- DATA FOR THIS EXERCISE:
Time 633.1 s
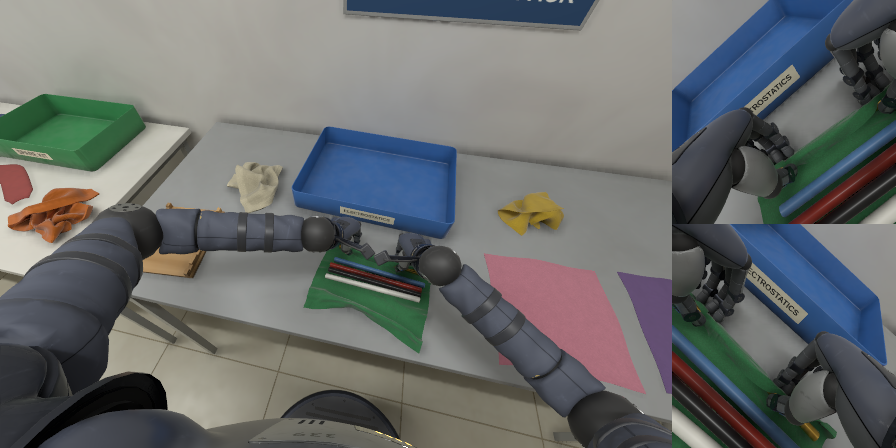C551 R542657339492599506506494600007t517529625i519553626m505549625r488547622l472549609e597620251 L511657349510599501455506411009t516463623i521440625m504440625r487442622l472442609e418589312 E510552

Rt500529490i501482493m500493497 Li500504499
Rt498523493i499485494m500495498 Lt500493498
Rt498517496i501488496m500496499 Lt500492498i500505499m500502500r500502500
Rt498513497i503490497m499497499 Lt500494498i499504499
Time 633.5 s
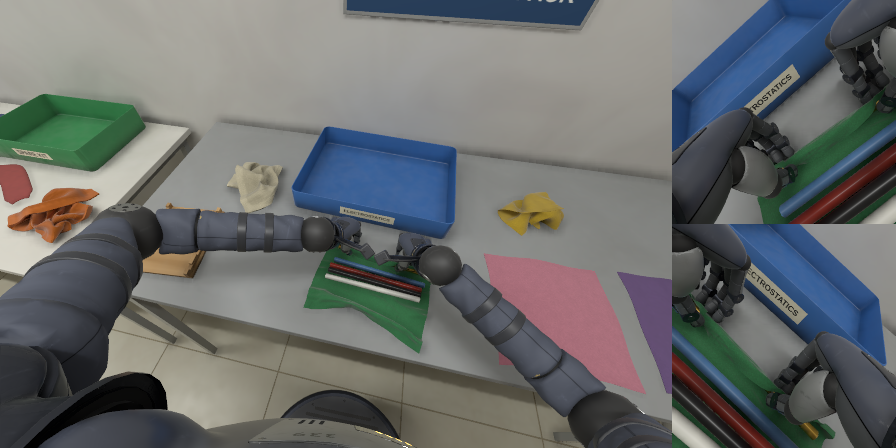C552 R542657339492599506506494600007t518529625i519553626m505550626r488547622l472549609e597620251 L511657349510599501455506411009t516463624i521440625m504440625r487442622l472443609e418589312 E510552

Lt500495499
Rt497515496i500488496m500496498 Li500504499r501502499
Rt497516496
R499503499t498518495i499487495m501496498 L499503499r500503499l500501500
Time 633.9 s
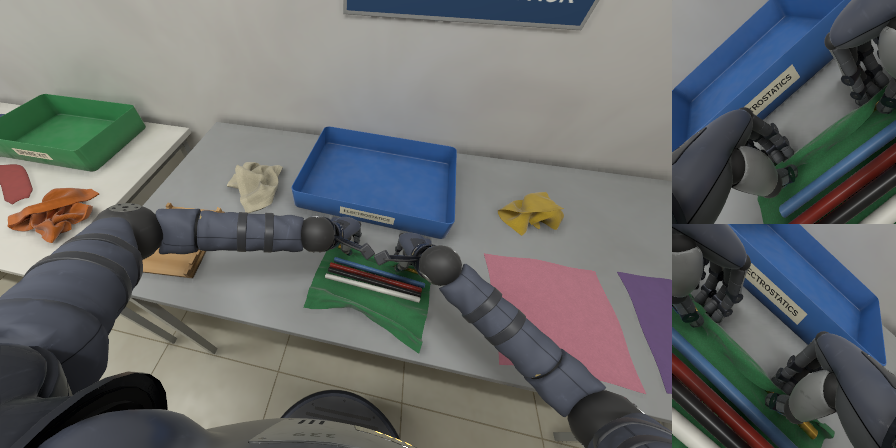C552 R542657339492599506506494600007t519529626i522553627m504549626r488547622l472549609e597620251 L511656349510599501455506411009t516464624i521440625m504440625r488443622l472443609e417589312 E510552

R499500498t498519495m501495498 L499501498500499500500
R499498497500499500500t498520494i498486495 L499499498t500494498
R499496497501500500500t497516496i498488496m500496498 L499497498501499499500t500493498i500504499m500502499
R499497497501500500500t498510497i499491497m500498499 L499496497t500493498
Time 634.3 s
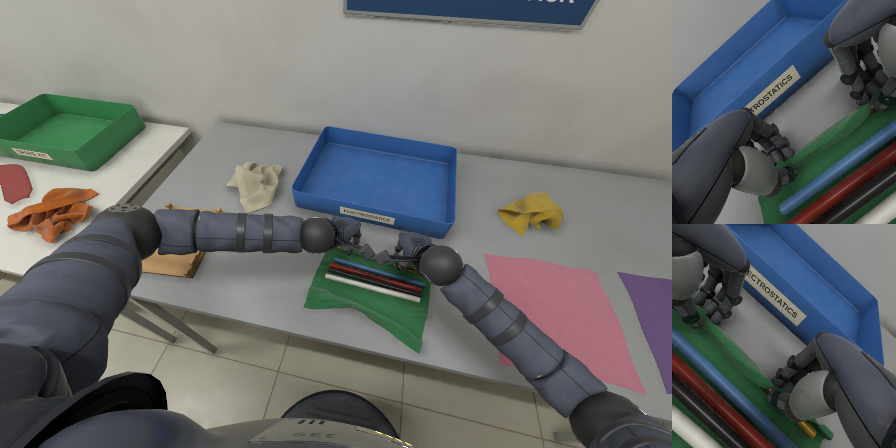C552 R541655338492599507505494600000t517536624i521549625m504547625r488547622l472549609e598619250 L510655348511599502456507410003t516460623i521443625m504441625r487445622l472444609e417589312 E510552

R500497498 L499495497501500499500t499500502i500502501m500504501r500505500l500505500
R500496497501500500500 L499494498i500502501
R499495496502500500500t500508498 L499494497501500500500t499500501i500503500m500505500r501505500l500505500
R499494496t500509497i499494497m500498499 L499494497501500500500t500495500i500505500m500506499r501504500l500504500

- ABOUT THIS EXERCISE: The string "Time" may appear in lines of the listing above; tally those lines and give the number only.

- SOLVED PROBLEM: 4